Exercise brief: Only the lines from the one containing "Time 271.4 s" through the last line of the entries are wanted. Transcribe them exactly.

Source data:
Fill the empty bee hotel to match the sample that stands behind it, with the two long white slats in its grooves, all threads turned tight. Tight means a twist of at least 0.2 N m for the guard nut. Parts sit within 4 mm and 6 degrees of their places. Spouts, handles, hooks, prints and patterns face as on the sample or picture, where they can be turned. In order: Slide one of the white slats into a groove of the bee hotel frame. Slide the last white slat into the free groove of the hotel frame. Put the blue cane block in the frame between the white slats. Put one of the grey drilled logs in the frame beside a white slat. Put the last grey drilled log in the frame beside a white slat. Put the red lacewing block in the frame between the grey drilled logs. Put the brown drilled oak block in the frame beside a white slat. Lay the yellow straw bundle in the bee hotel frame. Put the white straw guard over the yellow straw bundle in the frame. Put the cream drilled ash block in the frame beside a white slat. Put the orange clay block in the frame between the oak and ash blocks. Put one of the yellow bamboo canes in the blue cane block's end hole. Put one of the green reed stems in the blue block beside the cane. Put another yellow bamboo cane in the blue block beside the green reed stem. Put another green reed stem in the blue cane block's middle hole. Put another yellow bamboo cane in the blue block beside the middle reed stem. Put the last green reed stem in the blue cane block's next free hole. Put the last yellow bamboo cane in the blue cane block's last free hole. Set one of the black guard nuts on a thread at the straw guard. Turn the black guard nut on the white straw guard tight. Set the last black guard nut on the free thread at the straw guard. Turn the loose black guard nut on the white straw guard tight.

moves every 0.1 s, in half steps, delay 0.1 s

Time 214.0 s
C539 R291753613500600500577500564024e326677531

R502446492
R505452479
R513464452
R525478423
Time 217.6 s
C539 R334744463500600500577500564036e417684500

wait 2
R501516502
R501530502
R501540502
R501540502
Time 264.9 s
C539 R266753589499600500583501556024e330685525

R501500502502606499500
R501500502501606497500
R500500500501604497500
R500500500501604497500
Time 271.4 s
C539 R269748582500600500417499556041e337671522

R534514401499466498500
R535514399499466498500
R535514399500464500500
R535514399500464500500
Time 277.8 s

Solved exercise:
Time 271.4 s
C539 R269748582500600500417499556041e337671522

R534514401499466498500
R535514399499466498500
R535514399500464500500
R535514399500464500500
Time 277.8 s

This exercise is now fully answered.